The cathode body 15 is formed on a surface of the solid electrolyte layer 14. For example, the cathode body 15 may be formed of a graphite layer formed on the surface of the solid electrolyte layer 14 and a silver paste layer formed on the surface of the graphite layer. The cathode body 15 is connected to the cathode terminal 22 using a conductive adhesive on the lower surface side of the capacitor element 10, namely, a negative side in the z-axis direction.
FIG. 4 is a cross-sectional view taken along the cutting line IV-IV of FIG. 2, for explaining the cross-sectional shapes of the capacitor element 10 and the tantalum lead-out wire 11. In FIG. 4, the cathode terminal 22 is not shown. In this embodiment, a cross section, which is the yz plane, perpendicular to the penetrating direction, i.e., the x-axis direction, of the tantalum lead-out wire 11 and the capacitor element 10 has a rectangular shape in which a longitudinal direction (a y-axis direction) extends in the horizontal direction.
For example, a vertical length We of the cross section of the tantalum lead-out wire 11 may be 0.05 mm or more and 0.6 mm or less, and a horizontal length Wa thereof may be 0.2 mm or more and 3.3 mm or less. Further, a vertical length Wd of the cross section of the capacitor element 10 may be 0.3 mm or more and 1.2 mm or less, and the horizontal length Wb thereof may be 1.0 mm or more and 4.1 mm or less.
At this time, in the solid electrolytic capacitor 1 according to this embodiment, a value of Wc/Wd is set to be less than 0.5, or 0.3 or less, or 0.1 or more and 0.3 or less.
FIG. 5 is a table showing a relationship between the value of Wc/Wd and a failure rate. FIG. 5 shows a wire insertion failure rate and a pellet crack failure rate when the value of Wc/Wd is 0.05, 0.1, 0.3, and 0.5. Here, the wire insertion failure means, for example, deformation of a wire or exposure of a wire from the capacitor element due to inclination. The pellet crack failure means a failure in which a crack occurs in a pellet during pellet molding. The failure rate is a proportion (%) of the number of samples in which failures have occurred to the total number of samples. FIG. 5 shows a result when the total number of samples is 1,000.

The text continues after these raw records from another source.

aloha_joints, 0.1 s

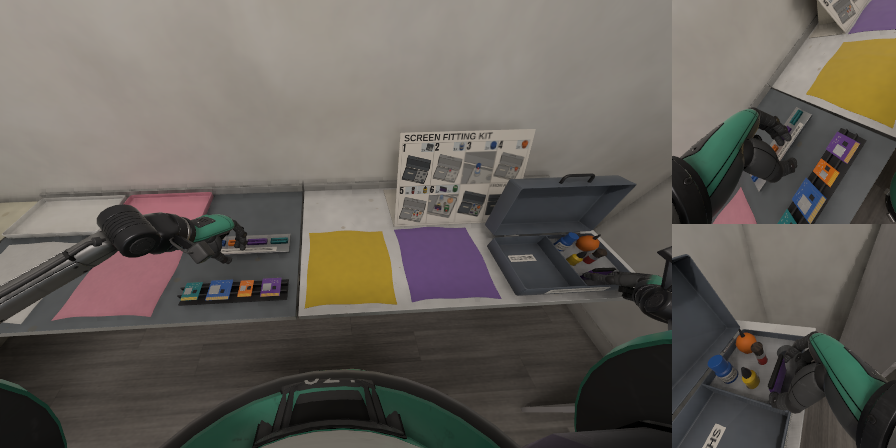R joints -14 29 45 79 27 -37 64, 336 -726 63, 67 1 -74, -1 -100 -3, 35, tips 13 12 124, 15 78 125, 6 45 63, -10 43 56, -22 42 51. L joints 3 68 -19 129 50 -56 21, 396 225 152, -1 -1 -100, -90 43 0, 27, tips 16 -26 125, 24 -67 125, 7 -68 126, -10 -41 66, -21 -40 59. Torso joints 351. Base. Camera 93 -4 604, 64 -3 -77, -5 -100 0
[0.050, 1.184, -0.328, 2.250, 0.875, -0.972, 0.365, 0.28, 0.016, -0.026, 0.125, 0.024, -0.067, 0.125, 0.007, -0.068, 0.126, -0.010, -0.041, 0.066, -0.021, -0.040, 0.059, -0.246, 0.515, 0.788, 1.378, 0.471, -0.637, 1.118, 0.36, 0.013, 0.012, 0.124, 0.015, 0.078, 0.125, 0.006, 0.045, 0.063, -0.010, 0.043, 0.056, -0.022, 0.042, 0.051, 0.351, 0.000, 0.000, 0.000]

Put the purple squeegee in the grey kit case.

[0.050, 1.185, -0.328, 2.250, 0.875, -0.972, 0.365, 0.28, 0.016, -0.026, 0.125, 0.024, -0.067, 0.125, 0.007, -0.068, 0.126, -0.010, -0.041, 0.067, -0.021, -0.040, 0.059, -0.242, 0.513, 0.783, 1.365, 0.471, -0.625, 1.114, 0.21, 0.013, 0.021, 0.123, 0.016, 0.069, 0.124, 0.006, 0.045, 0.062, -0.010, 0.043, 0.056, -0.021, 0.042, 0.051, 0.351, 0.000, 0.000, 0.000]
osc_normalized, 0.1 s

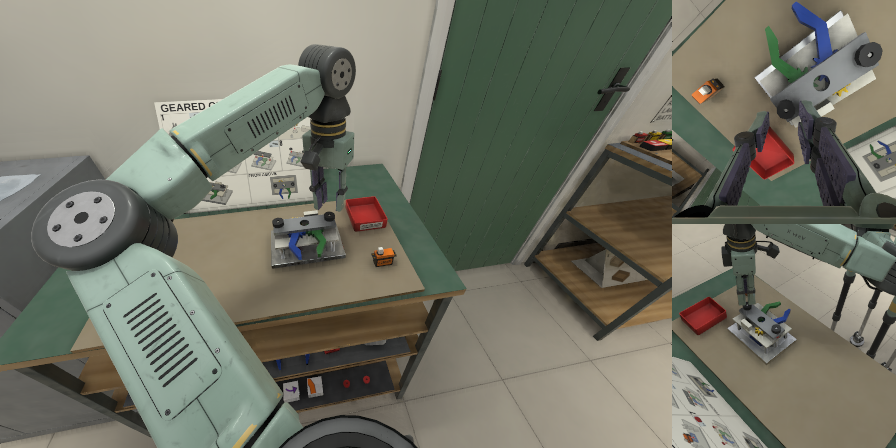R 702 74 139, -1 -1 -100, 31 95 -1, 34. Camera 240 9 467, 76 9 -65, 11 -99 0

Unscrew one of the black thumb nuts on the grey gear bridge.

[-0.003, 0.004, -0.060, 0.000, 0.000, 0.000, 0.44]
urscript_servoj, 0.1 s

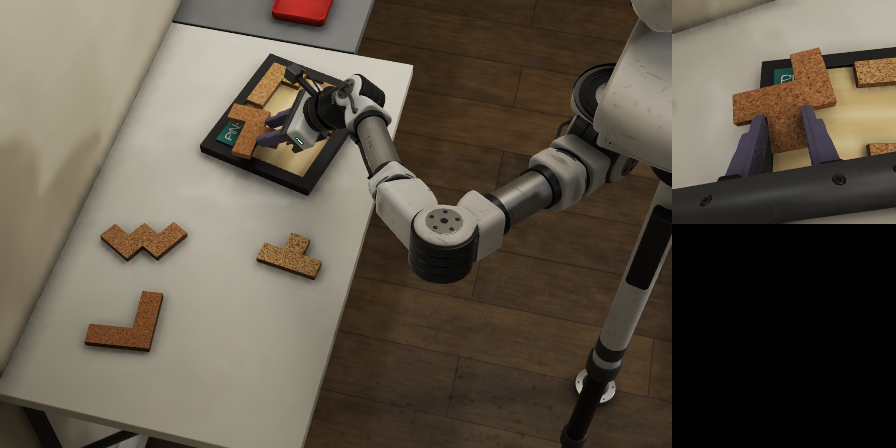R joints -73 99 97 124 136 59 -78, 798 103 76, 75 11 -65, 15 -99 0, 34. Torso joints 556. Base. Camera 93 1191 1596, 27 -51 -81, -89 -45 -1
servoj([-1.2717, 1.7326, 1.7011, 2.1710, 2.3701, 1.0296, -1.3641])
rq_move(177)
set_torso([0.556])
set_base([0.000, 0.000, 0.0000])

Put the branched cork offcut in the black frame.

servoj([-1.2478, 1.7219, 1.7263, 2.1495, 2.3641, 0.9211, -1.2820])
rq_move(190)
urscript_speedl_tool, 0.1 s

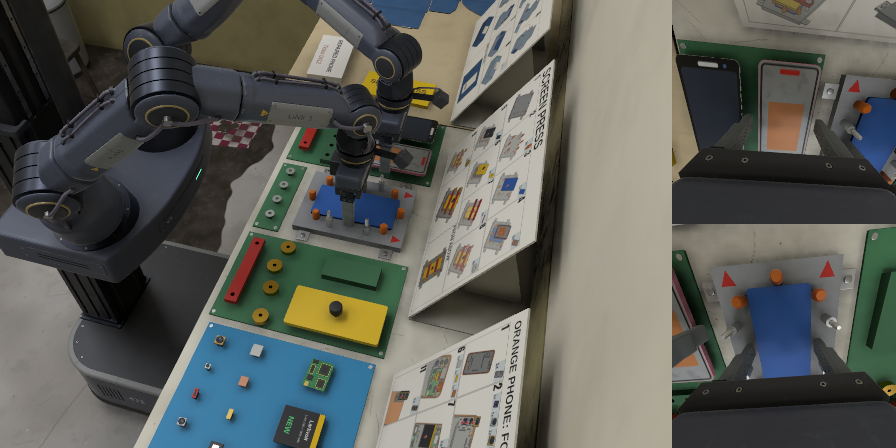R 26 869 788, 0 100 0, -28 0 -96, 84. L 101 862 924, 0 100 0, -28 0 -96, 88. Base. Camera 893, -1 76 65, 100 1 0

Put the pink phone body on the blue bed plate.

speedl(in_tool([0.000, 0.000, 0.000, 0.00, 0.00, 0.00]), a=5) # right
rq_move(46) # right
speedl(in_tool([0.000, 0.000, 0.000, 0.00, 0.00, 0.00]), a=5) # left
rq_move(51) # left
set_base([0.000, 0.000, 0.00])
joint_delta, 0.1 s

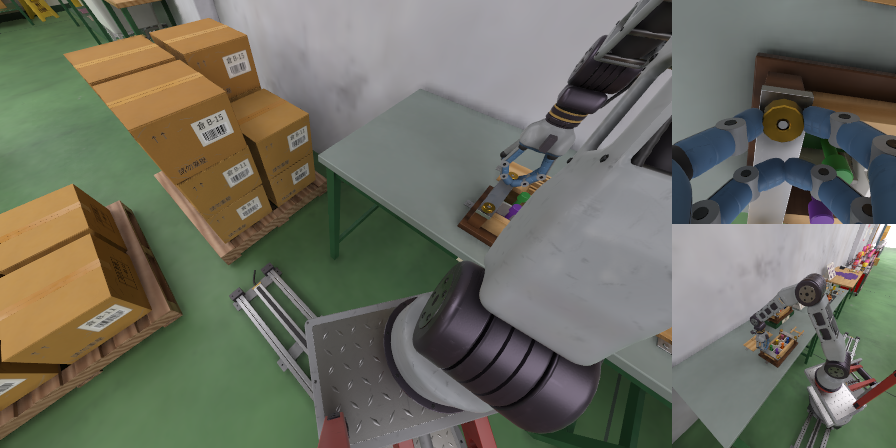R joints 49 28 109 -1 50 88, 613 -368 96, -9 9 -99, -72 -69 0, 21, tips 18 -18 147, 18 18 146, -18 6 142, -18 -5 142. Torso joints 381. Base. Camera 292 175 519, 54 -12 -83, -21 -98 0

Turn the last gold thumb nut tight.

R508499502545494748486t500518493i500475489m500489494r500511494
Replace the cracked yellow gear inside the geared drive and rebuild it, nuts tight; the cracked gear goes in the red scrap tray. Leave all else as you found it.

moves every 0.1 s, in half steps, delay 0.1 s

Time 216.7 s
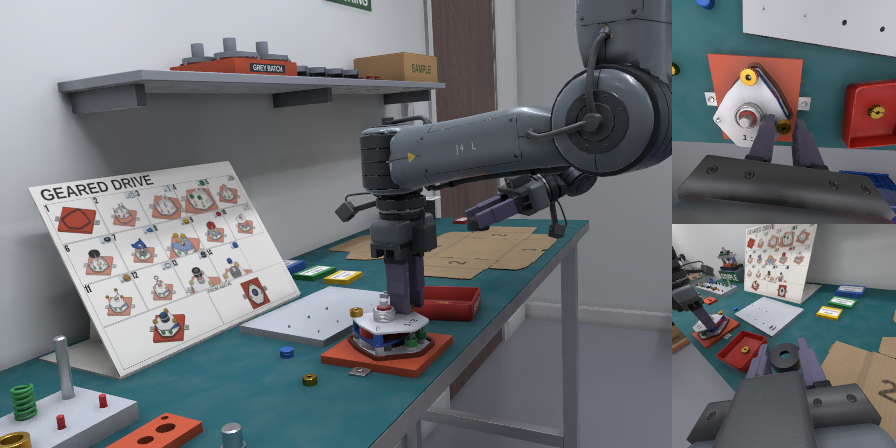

As shown in FIG. 5, when the value of Wc/Wd is 0.5, the wire insertion failure rate is 0% and the pellet crack failure rate is 0.3%. When the value of Wc/Wd is 0.05, the wire insertion failure rate is 4.2% and the pellet crack failure rate is 0%. When the value of Wc/Wd is 0.1 and 0.3, the wire insertion failure rate and the pellet crack failure rate were both 0%. Therefore, when the value of Wc/Wd is less than 0.5, or 0.3 or less, or 0.1 or more and 0.3 or less, the wire insertion failure rate and the pellet crack failure rate can be reduced.
That is, when the value of Wc/Wd is 0.5 or more, it is considered that the thickness of the tantalum lead-out wire 11 with respect to the capacitor element 10, i.e., a pellet is increased, thereby increasing the cracking of the pellet. Furthermore, when the value of Wc/Wd is 0.05 or less, the thickness of the tantalum lead-out wire 11 with respect to the capacitor element 10, i.e., the pellet, is reduced, which is considered to have caused a wire insertion failure.
As described above, in the solid electrolytic capacitor according to this embodiment, the tantalum lead-out wire has a flat shape, that is, a cross section thereof is rectangular. Therefore, the size and thickness of the solid electrolytic capacitor can be reduced. Further, since the relationship between the size of the tantalum lead-out wire and that of the capacitor element, which is specifically, the relationship between Wc and Wd, is appropriately set, the manufacturing yield can be improved. Therefore, according to the present disclosure, it is possible to provide a solid electrolytic capacitor capable of improving the manufacturing yield while achieving reduction in the size and thickness of the solid electrolytic capacitor.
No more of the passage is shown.